When two of the NSU Nazi killers were threatened with arrest following a bank robbery on November 4, they allegedly committed suicide. Besides the guns used to kill the nine immigrants and a policewoman, illegal “genuine” identification was also found in their possession. This ID could only have been issued by state authorities. Zschäpe turned herself in on November 8.
Although the VS claims that the number of informants in the NPD was significantly reduced after the failure of 2003 proceedings to ban the NPD, Der Spiegel (11 December 2011) reported that 130 are still active today. The system of informants funnels funds to the Nazis estimated at millions of euros (not to mention official state subsidies that in 2005 amounted to 1.2 million euros for the NPD and 1.3 million euros for the [fascist] Republikaner Party). According to the Federal Office for Political Education, “no more than 15 percent of the leadership of the NPD are informants, about 30 out of 200” (Aus Politik und Zeitgeschichte, 2005).
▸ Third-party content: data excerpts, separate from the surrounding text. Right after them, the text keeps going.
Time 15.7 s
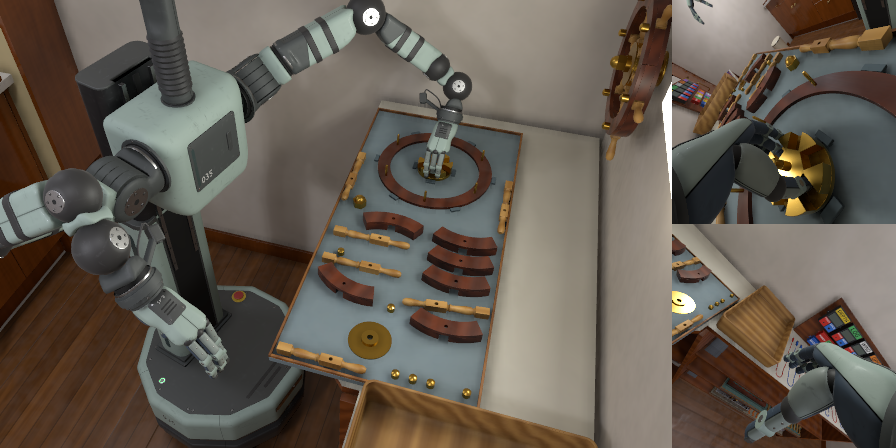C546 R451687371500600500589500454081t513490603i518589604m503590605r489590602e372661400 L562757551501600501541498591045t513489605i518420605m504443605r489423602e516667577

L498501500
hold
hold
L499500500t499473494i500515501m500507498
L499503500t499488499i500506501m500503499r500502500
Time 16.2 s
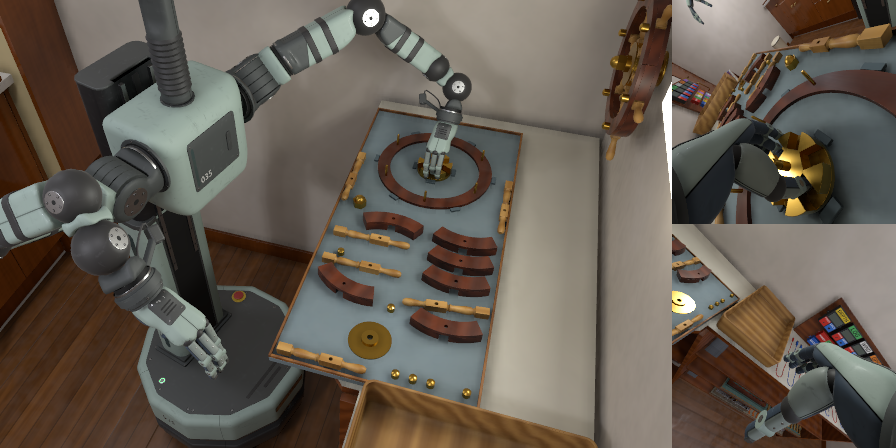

With unusual candor, the Federal Constitutional Court cited the NPD’s “lack of Staatsfreiheit” [i.e., its lack of independence from the state] to justify discontinuing the proceedings to ban it.
Bourgeois State Uses Nazi Murders for Racist Campaign
But it is not only at this level that the bourgeois state is responsible for Nazi terror. For many years, the police investigations into the series of murders and the press campaigns accompanying them covered up their racist character and blamed the victims for the crimes. Indeed, the Nazi murders were used to incite racial hatred and embolden the genocidal scum. The description of the murders in the bourgeois press as “Döner murders” [referring to a common Turkish dish] itself speaks volumes about the racist contempt of this capitalist society for ethnic minorities. Just a year ago, Der Spiegel (21 February 2011) was fulminating against “an alliance of Turkish nationalists, gangsters and secret service agents” who were supposedly behind the murders. The very title of this article, “Murky Parallel Worlds,” was an anti-Muslim battle cry.
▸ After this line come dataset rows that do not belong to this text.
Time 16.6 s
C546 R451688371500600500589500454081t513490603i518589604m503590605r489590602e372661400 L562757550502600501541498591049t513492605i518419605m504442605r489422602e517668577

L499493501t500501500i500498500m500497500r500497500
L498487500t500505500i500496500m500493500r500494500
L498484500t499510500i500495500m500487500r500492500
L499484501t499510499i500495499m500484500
Although the only connection between the victims was their non-German descent, politics dictated that there was never any search for Nazis. In contrast, after the bomb attack on Keupstrasse, the Kölner Stadtanzeiger (9 June 2004) reported: “At least one person thinks he’s got the answer. ‘I presume it was the right-wing extremists—because of the European elections on Sunday,’ speculates a guest in the ‘Paradise Café,’ which is directly adjacent to the scene of the incident. Amazingly, this café was completely undamaged. ‘It certainly can’t have been Al-Qaida,’ says another guest. ‘Only Muslims live on Keupstrasse’.” The racist names of the special police commissions, “Bosporus” and “Ali Baba,” were an expression of their program. The victims of the Nazis were slanderously treated as possible drug dealers, and the Kurdish PKK [Kurdistan Workers Party] and the “Turkish mafia” were race-baited and investigated as suspects. When the policewoman was murdered by Nazis in 2007, suspicion was directed at the “Sinti-Roma [gypsy] milieu.”
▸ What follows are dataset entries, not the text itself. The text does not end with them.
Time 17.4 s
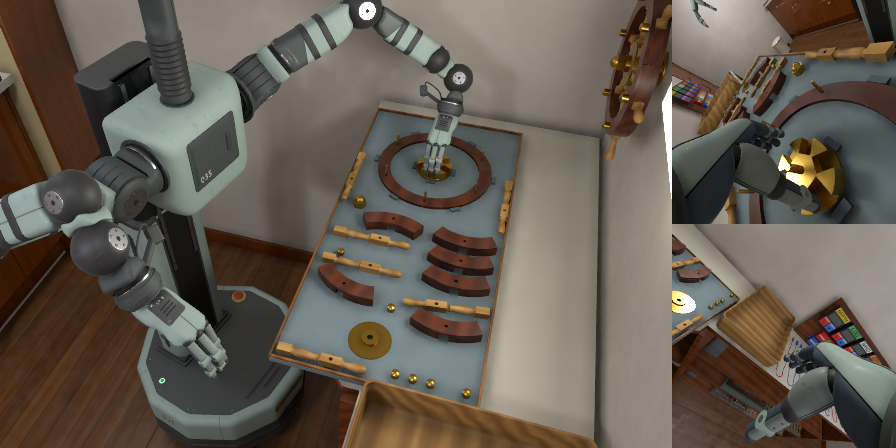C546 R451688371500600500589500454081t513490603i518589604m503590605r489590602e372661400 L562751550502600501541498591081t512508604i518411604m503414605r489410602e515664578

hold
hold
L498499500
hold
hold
All this served to sow hatred and distrust between immigrants of different nationalities and origins while vilifying them all as potential criminals. Racism is also being fueled by the “war on terror,” which places the whole Muslim population in the crosshairs of the state as potential terrorists. The capitalists and their state fan racism not just to create scapegoats for the social misery of capitalism but centrally to divide the multiethnic proletariat. Thus, workers of German descent are pitted against workers from Turkey, while the ban of the PKK and dozens of Kurdish associations also pits Turkish against Kurdish workers.
It is essential that the working class and its unions mobilize against every form of racist discrimination. This starts with the struggle for full citizenship rights for all who have made it here. Down with all “foreigner laws”! Down with the anti-terror laws, down with [anti-terrorist] paragraphs 129a and 129b! It’s also necessary to fight the ban of the PKK and of all Kurdish associations along with the ban on leftist Turkish organizations, such as the DHKP-C [Revolutionary People’s Liberation Party-Front] and the THKP-C [Turkish People’s Liberation Party-Front].
Social Democracy Whitewashes Capitalist State
This cover-up of Nazi murders is not an isolated case. We recall the 1996 arson attack against a hostel in Lübeck housing asylum seekers, which killed seven children and three adults. It took protest campaigns to halt the deportation of the survivors. Instead of going after the four German Nazis who were high-profile suspects, the state dragged Safwan Eid, a Lebanese man who survived the attack, through the courts for years before he finally attained his freedom.
Then there was a fire in Ludwigshafen on 3 February 2008, in which four women and five children of Turkish origin perished. Although many indications pointed to a Nazi arson attack, the minister-president of Rhineland-Westfalia, Kurt Beck of the Social Democratic Party (SPD), was able to establish immediately that there was no racist motive. Six months later, the investigation was discontinued. Further arson attacks on the homes of ethnic minorities followed.
Nazis have been murdering immigrants, leftists and others for decades in this country. In most of these murders, the state has covered up the Nazi links. According to the Amadeu Antonio Foundation, named after the Angolan contract worker beaten to death by Nazis in Eberswalde on 25 November 1990, there were 182 known victims of Nazi violence between 1990 and 2009, yet the official statistics speak of 47. The true figure is certainly even higher.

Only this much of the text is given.